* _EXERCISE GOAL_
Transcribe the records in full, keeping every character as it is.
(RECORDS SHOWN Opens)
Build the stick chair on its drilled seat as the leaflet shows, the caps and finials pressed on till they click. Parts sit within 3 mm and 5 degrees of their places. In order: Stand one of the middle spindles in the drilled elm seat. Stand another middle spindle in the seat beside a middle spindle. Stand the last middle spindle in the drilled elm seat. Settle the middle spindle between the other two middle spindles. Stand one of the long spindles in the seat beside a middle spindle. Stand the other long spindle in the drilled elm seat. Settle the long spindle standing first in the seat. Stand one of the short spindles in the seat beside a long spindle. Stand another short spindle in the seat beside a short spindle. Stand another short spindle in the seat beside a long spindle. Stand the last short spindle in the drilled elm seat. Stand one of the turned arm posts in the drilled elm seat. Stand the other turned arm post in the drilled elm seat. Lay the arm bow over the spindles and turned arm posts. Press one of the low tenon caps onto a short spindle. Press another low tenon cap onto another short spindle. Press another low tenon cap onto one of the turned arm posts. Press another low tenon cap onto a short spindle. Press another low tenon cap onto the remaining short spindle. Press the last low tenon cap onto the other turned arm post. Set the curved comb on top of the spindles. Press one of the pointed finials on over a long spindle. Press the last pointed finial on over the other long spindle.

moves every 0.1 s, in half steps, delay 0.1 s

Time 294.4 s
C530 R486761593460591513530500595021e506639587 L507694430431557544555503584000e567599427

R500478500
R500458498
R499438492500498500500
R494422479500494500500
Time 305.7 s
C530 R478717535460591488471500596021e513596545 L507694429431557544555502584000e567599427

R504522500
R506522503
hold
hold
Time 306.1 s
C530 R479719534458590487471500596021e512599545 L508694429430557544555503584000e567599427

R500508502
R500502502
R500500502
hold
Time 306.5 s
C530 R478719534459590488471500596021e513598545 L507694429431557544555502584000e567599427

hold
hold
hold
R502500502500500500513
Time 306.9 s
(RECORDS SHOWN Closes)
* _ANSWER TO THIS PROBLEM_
Build the stick chair on its drilled seat as the leaflet shows, the caps and finials pressed on till they click. Parts sit within 3 mm and 5 degrees of their places. In order: Stand one of the middle spindles in the drilled elm seat. Stand another middle spindle in the seat beside a middle spindle. Stand the last middle spindle in the drilled elm seat. Settle the middle spindle between the other two middle spindles. Stand one of the long spindles in the seat beside a middle spindle. Stand the other long spindle in the drilled elm seat. Settle the long spindle standing first in the seat. Stand one of the short spindles in the seat beside a long spindle. Stand another short spindle in the seat beside a short spindle. Stand another short spindle in the seat beside a long spindle. Stand the last short spindle in the drilled elm seat. Stand one of the turned arm posts in the drilled elm seat. Stand the other turned arm post in the drilled elm seat. Lay the arm bow over the spindles and turned arm posts. Press one of the low tenon caps onto a short spindle. Press another low tenon cap onto another short spindle. Press another low tenon cap onto one of the turned arm posts. Press another low tenon cap onto a short spindle. Press another low tenon cap onto the remaining short spindle. Press the last low tenon cap onto the other turned arm post. Set the curved comb on top of the spindles. Press one of the pointed finials on over a long spindle. Press the last pointed finial on over the other long spindle.

moves every 0.1 s, in half steps, delay 0.1 s

Time 294.4 s
C530 R486761593460591513530500595021e506639587 L507694430431557544555503584000e567599427

R500478500
R500458498
R499438492500498500500
R494422479500494500500
Time 305.7 s
C530 R478717535460591488471500596021e513596545 L507694429431557544555502584000e567599427

R504522500
R506522503
hold
hold
Time 306.1 s
C530 R479719534458590487471500596021e512599545 L508694429430557544555503584000e567599427

R500508502
R500502502
R500500502
hold
Time 306.5 s
C530 R478719534459590488471500596021e513598545 L507694429431557544555502584000e567599427

hold
hold
hold
R502500502500500500513
Time 306.9 s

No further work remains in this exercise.